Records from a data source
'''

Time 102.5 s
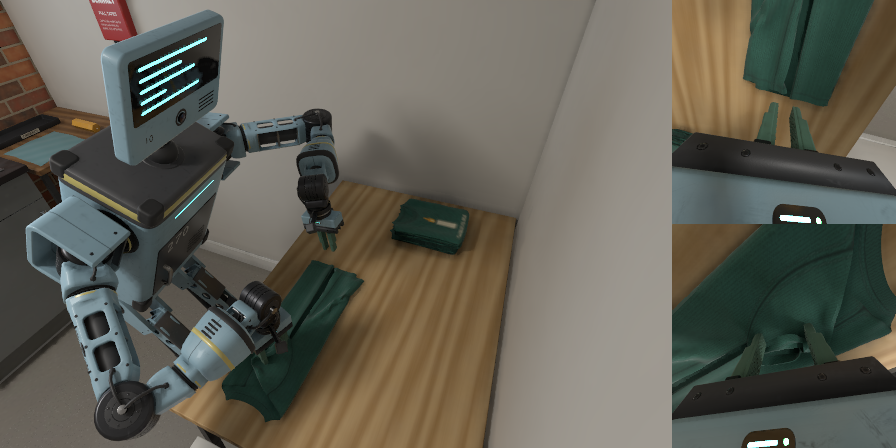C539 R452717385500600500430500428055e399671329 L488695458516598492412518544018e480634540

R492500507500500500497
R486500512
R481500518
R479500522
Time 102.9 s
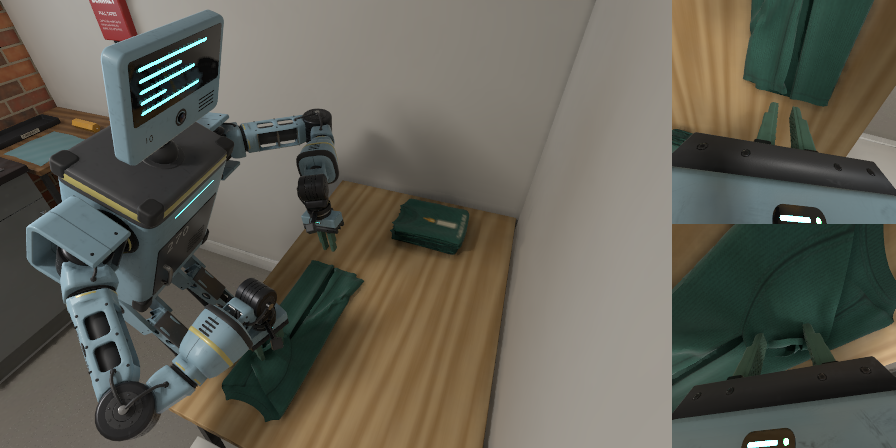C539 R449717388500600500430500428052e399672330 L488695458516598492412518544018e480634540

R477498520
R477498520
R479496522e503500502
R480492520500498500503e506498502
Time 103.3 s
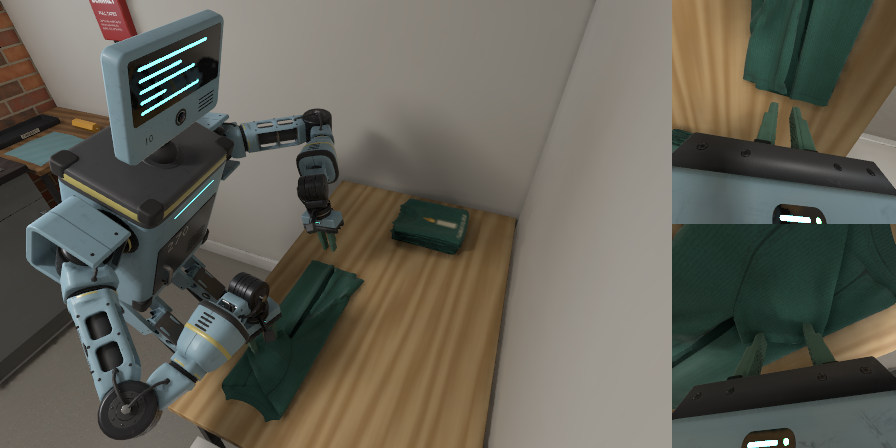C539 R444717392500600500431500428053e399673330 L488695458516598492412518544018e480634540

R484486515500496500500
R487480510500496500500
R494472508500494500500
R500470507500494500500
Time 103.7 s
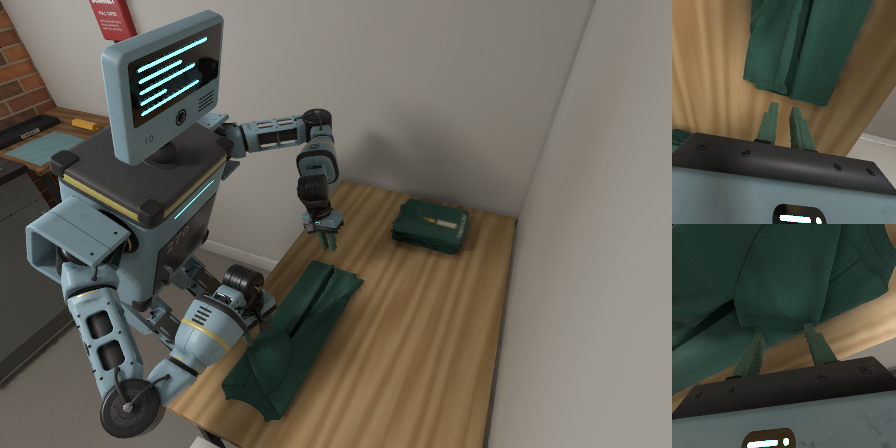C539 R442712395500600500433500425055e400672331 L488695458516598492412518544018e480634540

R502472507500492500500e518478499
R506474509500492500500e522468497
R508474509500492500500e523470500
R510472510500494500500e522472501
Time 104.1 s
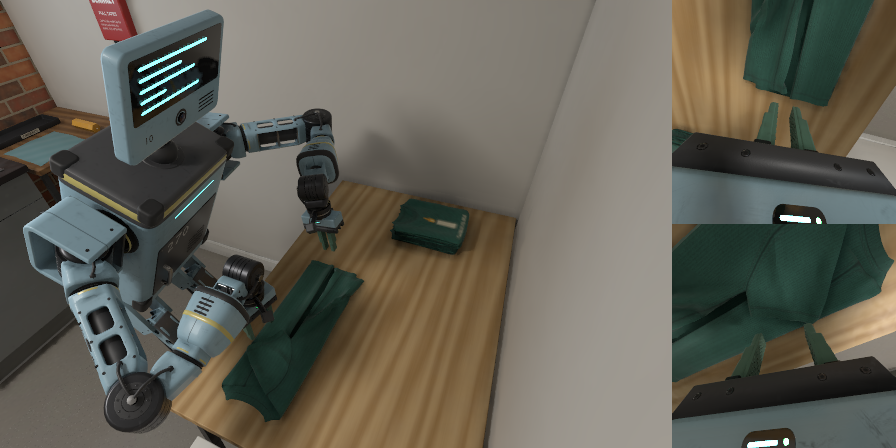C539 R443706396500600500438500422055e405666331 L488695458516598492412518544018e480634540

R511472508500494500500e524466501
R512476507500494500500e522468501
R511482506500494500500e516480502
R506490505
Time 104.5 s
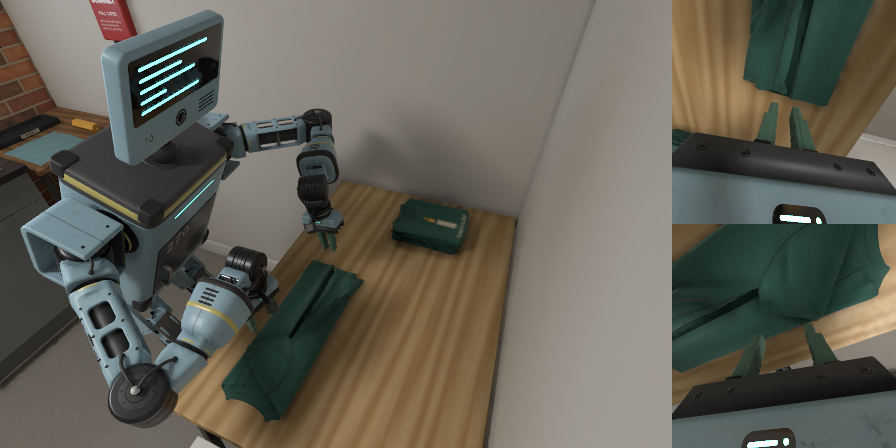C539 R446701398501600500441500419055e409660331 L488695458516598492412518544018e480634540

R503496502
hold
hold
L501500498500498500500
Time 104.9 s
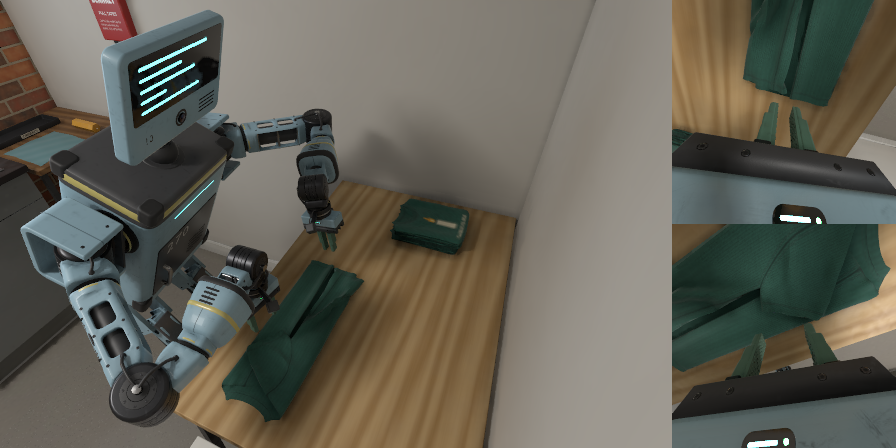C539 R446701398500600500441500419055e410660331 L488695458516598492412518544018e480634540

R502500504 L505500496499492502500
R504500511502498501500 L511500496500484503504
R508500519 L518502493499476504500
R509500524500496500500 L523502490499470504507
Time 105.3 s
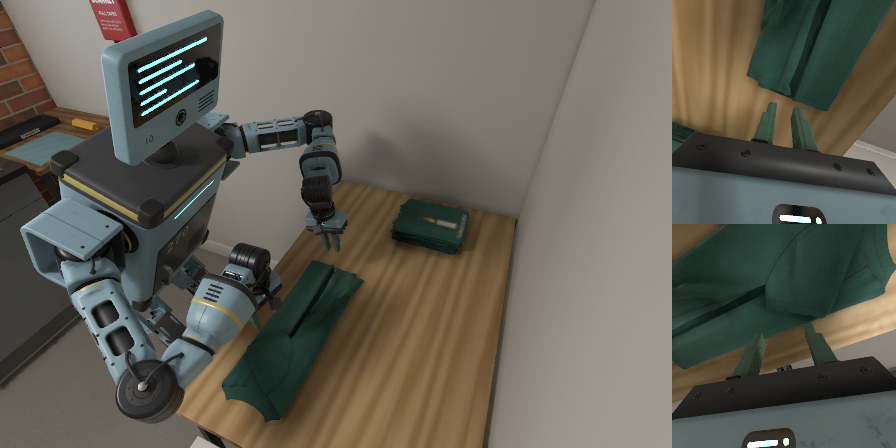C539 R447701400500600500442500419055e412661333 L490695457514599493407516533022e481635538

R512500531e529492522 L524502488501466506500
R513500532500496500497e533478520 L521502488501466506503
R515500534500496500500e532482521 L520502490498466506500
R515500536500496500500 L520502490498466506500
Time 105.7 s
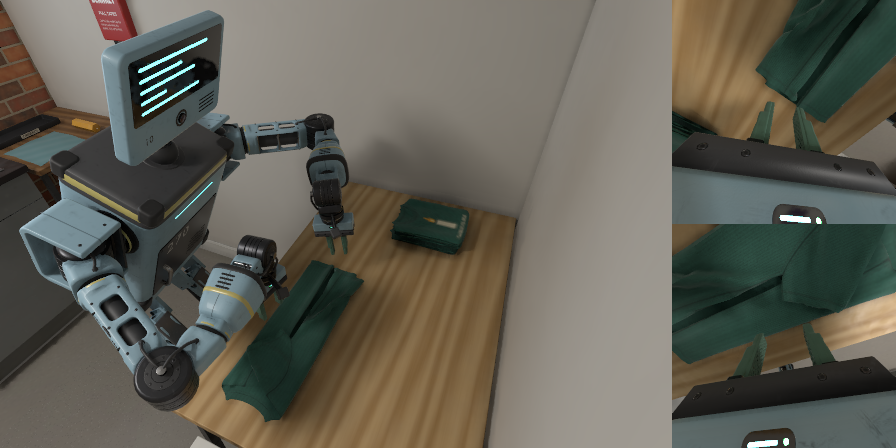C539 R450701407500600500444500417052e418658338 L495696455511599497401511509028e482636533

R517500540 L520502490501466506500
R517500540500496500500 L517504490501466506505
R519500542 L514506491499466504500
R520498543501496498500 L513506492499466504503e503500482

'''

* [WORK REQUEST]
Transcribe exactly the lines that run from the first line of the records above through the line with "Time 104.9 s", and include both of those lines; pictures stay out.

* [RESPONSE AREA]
Time 102.5 s
C539 R452717385500600500430500428055e399671329 L488695458516598492412518544018e480634540

R492500507500500500497
R486500512
R481500518
R479500522
Time 102.9 s
C539 R449717388500600500430500428052e399672330 L488695458516598492412518544018e480634540

R477498520
R477498520
R479496522e503500502
R480492520500498500503e506498502
Time 103.3 s
C539 R444717392500600500431500428053e399673330 L488695458516598492412518544018e480634540

R484486515500496500500
R487480510500496500500
R494472508500494500500
R500470507500494500500
Time 103.7 s
C539 R442712395500600500433500425055e400672331 L488695458516598492412518544018e480634540

R502472507500492500500e518478499
R506474509500492500500e522468497
R508474509500492500500e523470500
R510472510500494500500e522472501
Time 104.1 s
C539 R443706396500600500438500422055e405666331 L488695458516598492412518544018e480634540

R511472508500494500500e524466501
R512476507500494500500e522468501
R511482506500494500500e516480502
R506490505
Time 104.5 s
C539 R446701398501600500441500419055e409660331 L488695458516598492412518544018e480634540

R503496502
hold
hold
L501500498500498500500
Time 104.9 s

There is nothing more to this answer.